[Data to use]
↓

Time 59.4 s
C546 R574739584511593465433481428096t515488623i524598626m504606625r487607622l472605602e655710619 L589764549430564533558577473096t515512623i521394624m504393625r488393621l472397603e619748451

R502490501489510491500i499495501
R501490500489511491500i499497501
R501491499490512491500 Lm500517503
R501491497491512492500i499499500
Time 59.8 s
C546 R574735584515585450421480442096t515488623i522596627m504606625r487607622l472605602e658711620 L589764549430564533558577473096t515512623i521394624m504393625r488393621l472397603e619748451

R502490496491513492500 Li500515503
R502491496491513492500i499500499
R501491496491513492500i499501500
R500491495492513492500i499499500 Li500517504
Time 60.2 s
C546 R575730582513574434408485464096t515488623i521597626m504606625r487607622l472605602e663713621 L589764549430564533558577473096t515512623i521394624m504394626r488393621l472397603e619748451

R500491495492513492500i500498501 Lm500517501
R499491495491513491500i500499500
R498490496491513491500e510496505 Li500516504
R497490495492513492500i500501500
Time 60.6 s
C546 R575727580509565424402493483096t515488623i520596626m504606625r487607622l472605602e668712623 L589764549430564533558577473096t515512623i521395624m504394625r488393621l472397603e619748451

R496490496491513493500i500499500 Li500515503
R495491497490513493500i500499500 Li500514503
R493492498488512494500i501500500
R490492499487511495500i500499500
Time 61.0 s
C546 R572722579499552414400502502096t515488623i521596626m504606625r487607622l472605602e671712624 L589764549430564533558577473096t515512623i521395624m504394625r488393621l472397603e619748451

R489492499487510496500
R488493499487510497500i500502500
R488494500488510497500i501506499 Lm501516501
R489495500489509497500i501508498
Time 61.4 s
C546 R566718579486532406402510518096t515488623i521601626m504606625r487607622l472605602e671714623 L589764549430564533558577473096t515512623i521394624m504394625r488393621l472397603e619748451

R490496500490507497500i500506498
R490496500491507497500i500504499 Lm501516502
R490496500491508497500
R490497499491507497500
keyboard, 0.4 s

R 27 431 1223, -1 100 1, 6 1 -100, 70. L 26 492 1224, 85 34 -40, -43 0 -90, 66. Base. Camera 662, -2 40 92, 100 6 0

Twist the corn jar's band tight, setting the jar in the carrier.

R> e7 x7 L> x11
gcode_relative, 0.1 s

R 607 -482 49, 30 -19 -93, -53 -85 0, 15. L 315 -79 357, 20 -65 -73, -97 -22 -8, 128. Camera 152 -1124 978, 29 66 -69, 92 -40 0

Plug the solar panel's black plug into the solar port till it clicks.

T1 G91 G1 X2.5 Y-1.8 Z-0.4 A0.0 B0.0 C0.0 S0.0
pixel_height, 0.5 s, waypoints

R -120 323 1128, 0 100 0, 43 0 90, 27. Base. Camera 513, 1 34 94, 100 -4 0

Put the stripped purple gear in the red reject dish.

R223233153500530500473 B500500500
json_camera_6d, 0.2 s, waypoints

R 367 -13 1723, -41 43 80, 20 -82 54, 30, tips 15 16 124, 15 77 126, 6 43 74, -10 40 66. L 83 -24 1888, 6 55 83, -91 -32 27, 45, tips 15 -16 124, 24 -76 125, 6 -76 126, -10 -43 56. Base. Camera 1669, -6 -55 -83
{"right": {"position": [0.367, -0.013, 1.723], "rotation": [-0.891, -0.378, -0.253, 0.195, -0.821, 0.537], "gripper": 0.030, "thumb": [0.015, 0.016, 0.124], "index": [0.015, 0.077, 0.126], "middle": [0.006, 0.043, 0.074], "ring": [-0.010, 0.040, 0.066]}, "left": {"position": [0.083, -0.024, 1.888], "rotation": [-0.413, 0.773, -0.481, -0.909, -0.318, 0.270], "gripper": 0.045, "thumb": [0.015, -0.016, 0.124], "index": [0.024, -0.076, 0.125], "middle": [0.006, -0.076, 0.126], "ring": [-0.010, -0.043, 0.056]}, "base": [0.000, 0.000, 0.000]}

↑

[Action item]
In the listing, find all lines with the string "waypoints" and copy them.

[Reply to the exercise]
pixel_height, 0.5 s, waypoints
json_camera_6d, 0.2 s, waypoints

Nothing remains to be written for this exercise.